Man hat in Experimente zwei Bereiche im Gehirn identifiziert (Gyrus frontalis inferior) und festgestellt, daß schlechte Nachrichten auf der rechten Seite bearbeitet wurden und gute auf der linken und das die linke Seite besser arbeitete. Aber es bleibt natürlich die Frage: Ist Optimismus gut für uns? Wenn man diesen Über-Optimismus abschalten könnte (und das Team hat das experimentell sogar kurzzeitig geschafft), wäre das nicht besser für uns? Befragt man Feuerwehrleute, wieso sie sich bei einem Brand so sehr in Gefahr begeben haben, dann kommt die Antwort: „Wir hatten nicht damit gerechnet. “ Anders gesagt, man ist zu optimistisch an die Sache heran gegangen. Und solche Ereignisse fliegen uns immer wieder um die Ohren. Denken wir an die Finanzkrise oder an eigene Risiken, die wir eingehen, weil wir glauben, uns könnte so etwas nicht passieren.
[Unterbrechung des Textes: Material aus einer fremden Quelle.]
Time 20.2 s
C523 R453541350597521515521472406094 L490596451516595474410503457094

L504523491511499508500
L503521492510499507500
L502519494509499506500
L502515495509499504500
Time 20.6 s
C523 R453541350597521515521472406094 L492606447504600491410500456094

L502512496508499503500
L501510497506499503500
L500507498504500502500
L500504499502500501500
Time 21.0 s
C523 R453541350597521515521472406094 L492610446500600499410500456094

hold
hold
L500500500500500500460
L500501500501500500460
Auf der anderen Seite ist der Optimismus unser Antrieb gerade etwas zu riskieren und damit etwas zu schaffen, was Andere nicht für möglich gehalten haben. Wir würden heute noch nicht fliegen, wenn die Gebrüder Wright und einige andere verwegene Bastler nicht optimistisch gewesen wäre, dass so ein Ding fliegen kann.
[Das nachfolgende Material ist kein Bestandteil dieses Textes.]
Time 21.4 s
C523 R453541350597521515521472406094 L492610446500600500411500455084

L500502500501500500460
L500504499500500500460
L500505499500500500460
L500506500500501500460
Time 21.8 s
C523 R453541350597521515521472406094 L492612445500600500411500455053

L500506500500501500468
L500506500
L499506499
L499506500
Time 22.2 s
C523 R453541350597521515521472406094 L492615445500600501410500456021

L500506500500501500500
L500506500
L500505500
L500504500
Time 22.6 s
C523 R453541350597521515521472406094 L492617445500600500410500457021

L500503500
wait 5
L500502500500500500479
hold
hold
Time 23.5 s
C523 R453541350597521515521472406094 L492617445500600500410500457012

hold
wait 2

Realistischer Optimismus?!

Wir brauchen unseren Optimismus um erfolgreich zu und wir müssen aufpassen nicht zu risikofreudig auf jeden Optimismus zu reagieren. Aber selbst wenn Sie jetzt diesen Blog-Eintrag gelesen haben, wird das ihren Optimismus nicht zerstören (vorausgesetzt, sie gehören zu den 80% die optimistischer sind). Wir bleiben in unserer Grundhaltung weiterhin hoffnungsvoll und optimistisch. Das Wissen, dass Tali Sharot in ihrem Buch verbreitet (und ich jetzt in diesem Blog) kann uns aber helfen unrealistischen Optimismus besser auszusortieren oder besser darauf zu reagieren. Deshalb sollte man eben zur Vorsorgeuntersuchung gehen, auch wenn man meint nicht krank zu werden. Deshalb ist es besser etwas auf der hohen Kante zu haben auch wenn man sich seines Jobs sicher ist. Deshalb schließen wir die ein paar Versicherungen ab (die wir nie benötigen und die vor allem dann hoffentlich funktionieren, wenn es doch mal so wäre).
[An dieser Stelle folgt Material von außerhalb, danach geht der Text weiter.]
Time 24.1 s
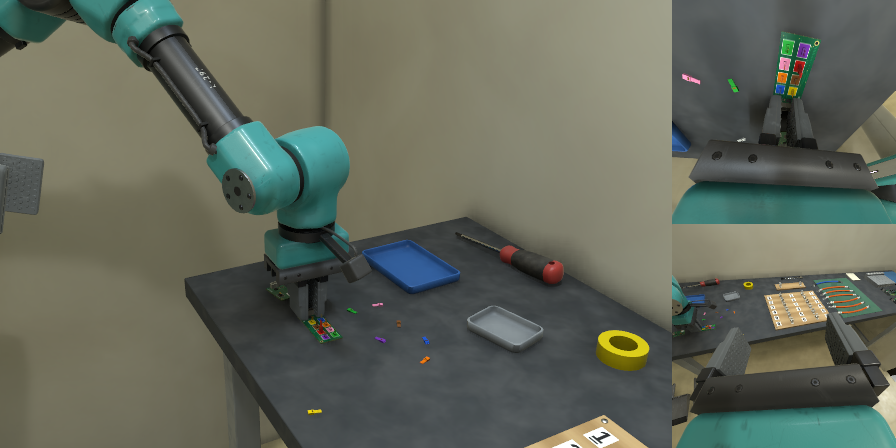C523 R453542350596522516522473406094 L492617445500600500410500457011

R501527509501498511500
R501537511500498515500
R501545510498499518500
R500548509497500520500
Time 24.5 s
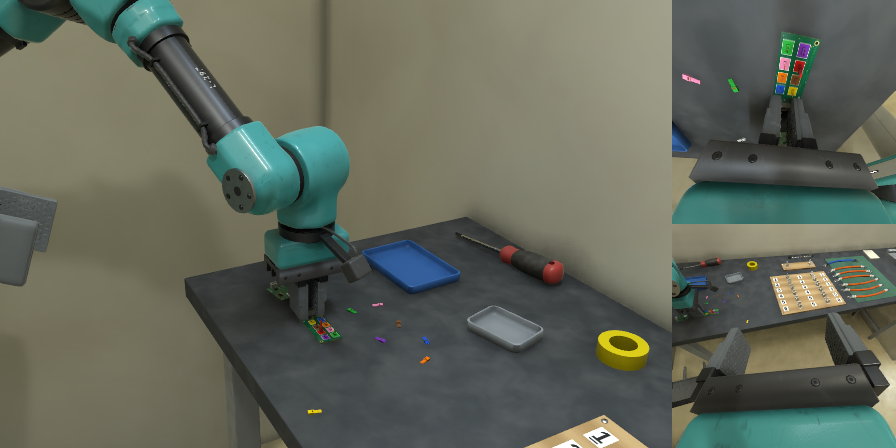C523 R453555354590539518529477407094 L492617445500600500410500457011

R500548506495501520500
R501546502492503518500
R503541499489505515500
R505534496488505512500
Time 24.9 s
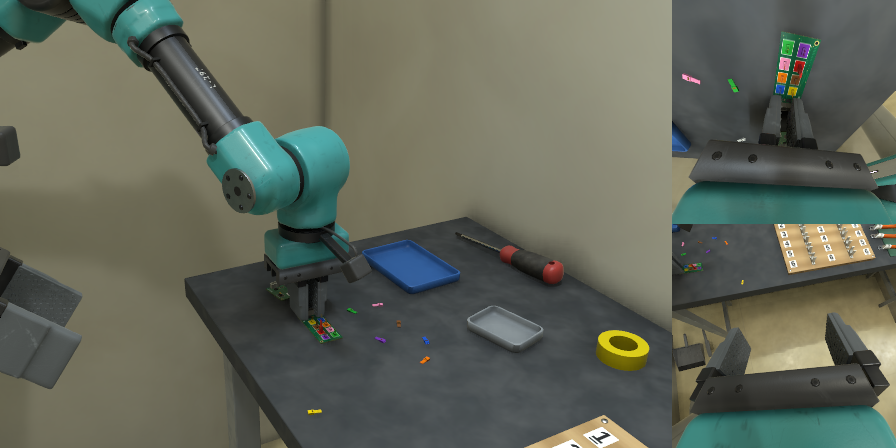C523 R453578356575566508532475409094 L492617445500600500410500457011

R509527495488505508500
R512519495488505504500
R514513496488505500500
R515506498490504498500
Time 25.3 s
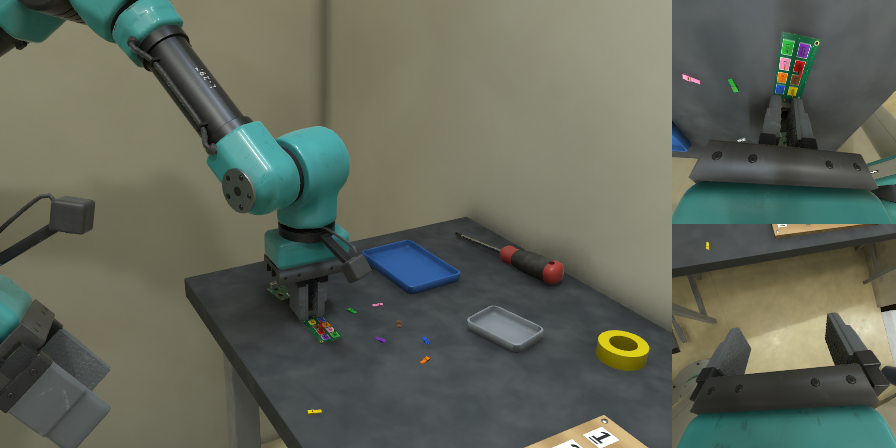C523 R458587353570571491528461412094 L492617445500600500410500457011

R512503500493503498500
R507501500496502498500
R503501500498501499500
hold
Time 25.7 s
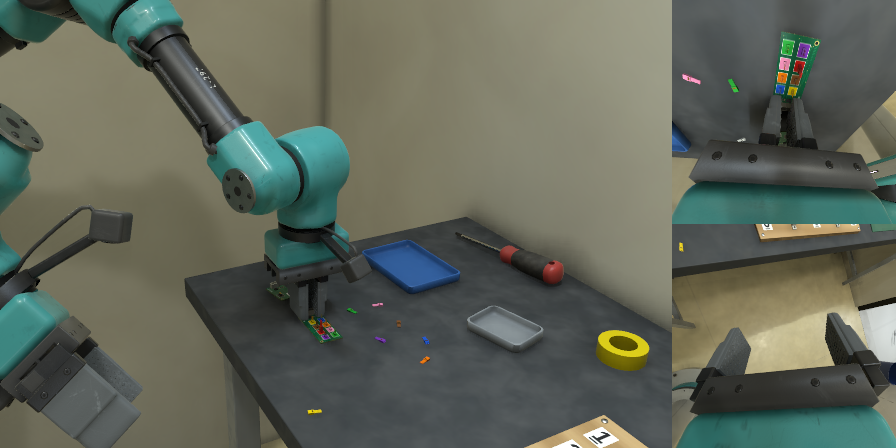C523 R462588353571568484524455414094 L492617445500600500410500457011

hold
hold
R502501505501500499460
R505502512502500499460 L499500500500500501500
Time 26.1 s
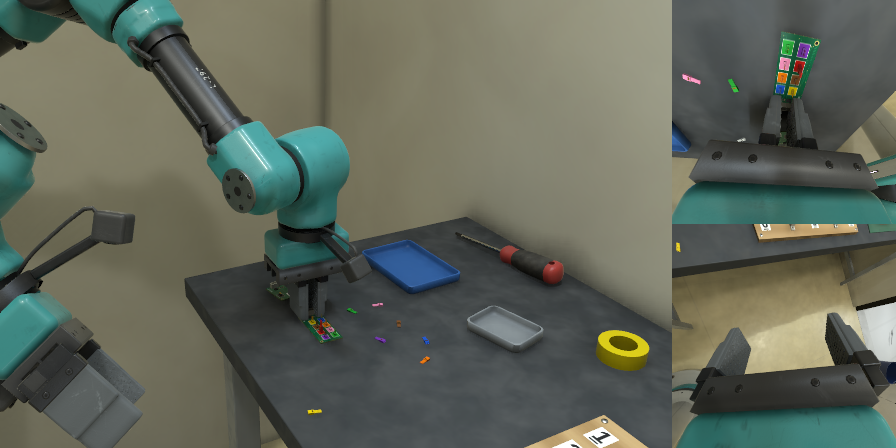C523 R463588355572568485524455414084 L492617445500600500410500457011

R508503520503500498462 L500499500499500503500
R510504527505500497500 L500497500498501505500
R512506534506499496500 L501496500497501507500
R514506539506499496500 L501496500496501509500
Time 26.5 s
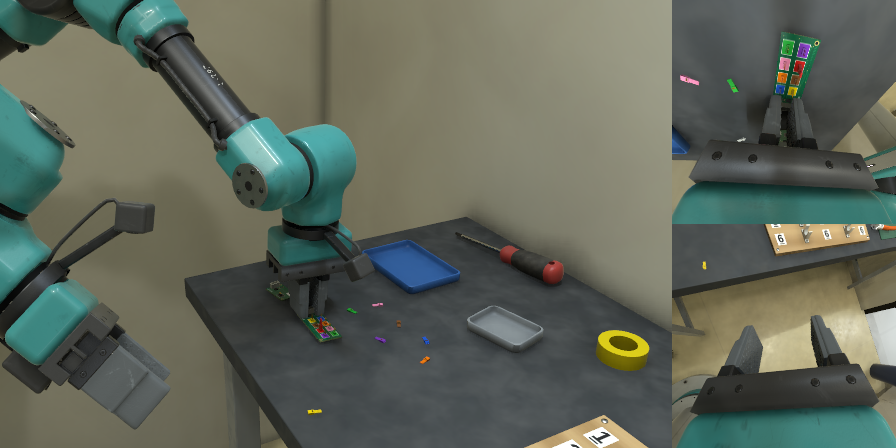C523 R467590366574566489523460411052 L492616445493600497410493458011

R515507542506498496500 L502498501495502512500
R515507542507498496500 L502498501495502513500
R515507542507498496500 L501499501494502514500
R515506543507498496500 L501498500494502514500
Ein guter Kollege hat mal zu mir gesagt: „Versuch immer nach den Sternen zu greifen und pass auf das Du dabei nicht den Boden unter den Füssen verlierst.“

PS: Nachdem ich das Buch gelesen habe und im Internet gesurft habe, habe ich eine gute Zusammenfassung des Buchs auf der TED Konferenz gefunden: Tali Sharot: The optimism bias (in englisch). Das Buch ist da deutlich ausführlicher.